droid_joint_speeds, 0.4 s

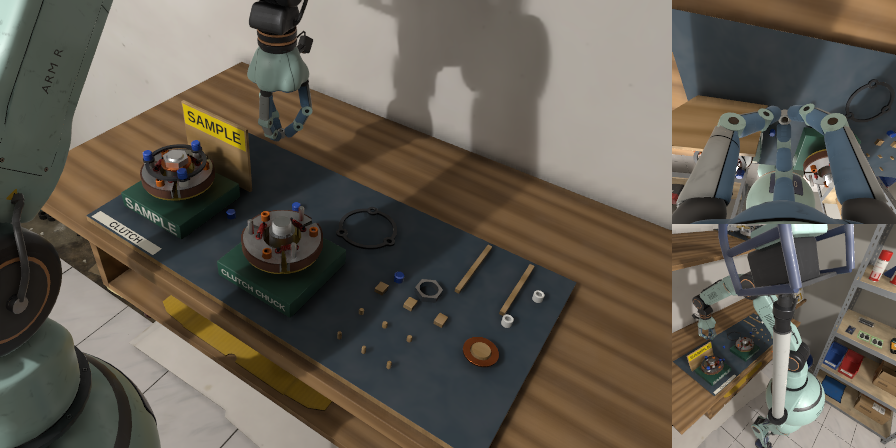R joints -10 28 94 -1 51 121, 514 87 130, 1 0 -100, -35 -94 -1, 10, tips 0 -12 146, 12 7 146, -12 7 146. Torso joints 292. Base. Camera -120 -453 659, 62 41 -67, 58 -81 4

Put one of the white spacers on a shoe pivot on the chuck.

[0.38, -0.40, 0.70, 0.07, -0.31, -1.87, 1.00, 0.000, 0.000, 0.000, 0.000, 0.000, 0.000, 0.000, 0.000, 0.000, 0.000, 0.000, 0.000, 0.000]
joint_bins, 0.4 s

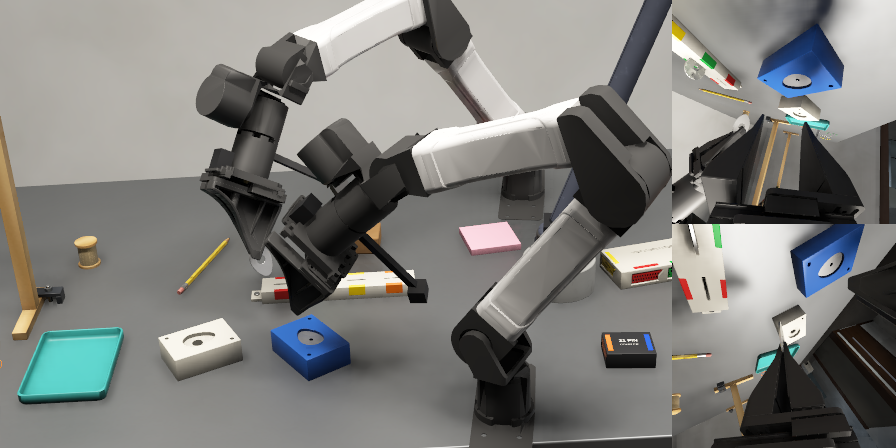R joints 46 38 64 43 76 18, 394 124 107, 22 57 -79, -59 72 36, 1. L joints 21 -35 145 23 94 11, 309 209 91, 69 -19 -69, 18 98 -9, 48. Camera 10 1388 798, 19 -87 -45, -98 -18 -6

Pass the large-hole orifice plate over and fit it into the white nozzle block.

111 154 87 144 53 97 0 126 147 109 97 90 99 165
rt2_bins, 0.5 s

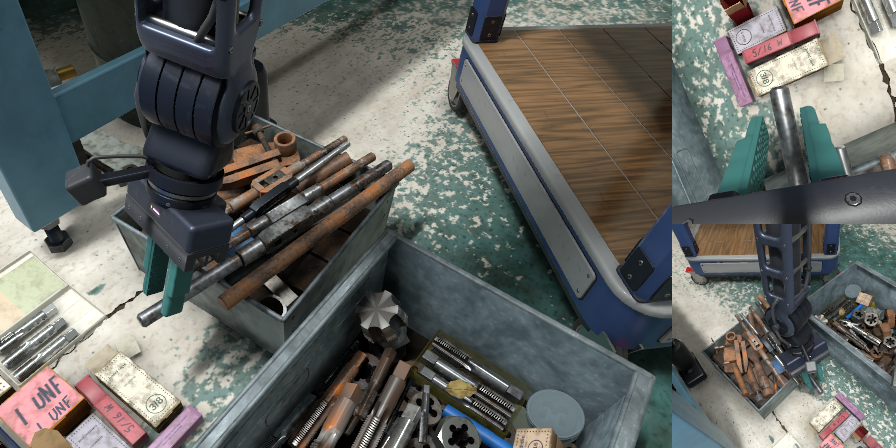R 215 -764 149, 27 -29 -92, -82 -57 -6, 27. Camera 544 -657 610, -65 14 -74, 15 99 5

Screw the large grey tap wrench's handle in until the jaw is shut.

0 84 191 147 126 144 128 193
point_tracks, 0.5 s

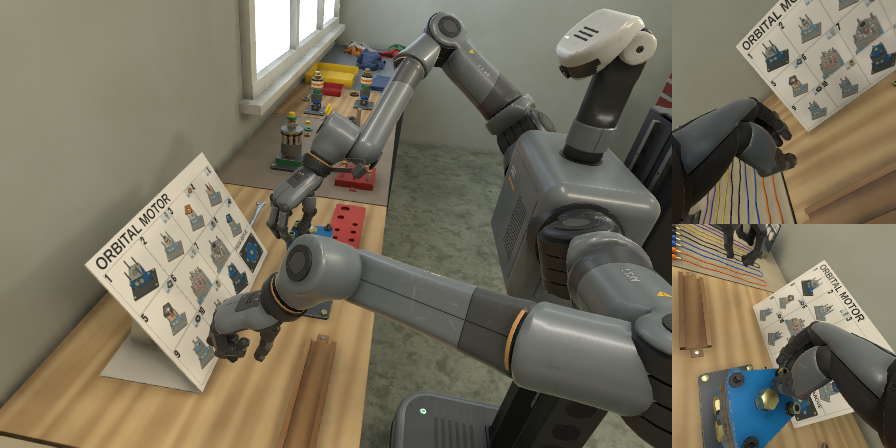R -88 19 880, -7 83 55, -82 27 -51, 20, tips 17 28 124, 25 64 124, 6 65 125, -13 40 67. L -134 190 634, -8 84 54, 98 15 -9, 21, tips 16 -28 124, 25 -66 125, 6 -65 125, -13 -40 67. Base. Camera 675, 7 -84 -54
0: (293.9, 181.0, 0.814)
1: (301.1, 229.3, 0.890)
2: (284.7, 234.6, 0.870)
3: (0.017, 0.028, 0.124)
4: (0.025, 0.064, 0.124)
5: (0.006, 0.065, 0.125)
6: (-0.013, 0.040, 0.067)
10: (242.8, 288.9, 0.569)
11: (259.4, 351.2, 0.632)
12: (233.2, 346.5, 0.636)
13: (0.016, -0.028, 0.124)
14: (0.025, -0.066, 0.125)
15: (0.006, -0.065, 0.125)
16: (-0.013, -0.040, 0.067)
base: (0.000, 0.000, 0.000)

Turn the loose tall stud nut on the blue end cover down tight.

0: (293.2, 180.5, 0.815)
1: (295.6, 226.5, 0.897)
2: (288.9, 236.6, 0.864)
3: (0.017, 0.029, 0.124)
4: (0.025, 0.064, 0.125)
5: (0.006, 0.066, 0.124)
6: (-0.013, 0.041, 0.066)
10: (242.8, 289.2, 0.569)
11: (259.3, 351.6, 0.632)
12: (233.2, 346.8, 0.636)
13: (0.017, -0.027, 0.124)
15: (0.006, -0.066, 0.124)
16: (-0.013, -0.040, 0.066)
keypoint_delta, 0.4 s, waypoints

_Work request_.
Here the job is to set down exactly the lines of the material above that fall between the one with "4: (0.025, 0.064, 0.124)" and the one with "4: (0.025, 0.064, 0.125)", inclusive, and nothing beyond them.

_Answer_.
4: (0.025, 0.064, 0.124)
5: (0.006, 0.065, 0.125)
6: (-0.013, 0.040, 0.067)
10: (242.8, 288.9, 0.569)
11: (259.4, 351.2, 0.632)
12: (233.2, 346.5, 0.636)
13: (0.016, -0.028, 0.124)
14: (0.025, -0.066, 0.125)
15: (0.006, -0.065, 0.125)
16: (-0.013, -0.040, 0.067)
base: (0.000, 0.000, 0.000)

Turn the loose tall stud nut on the blue end cover down tight.

0: (293.2, 180.5, 0.815)
1: (295.6, 226.5, 0.897)
2: (288.9, 236.6, 0.864)
3: (0.017, 0.029, 0.124)
4: (0.025, 0.064, 0.125)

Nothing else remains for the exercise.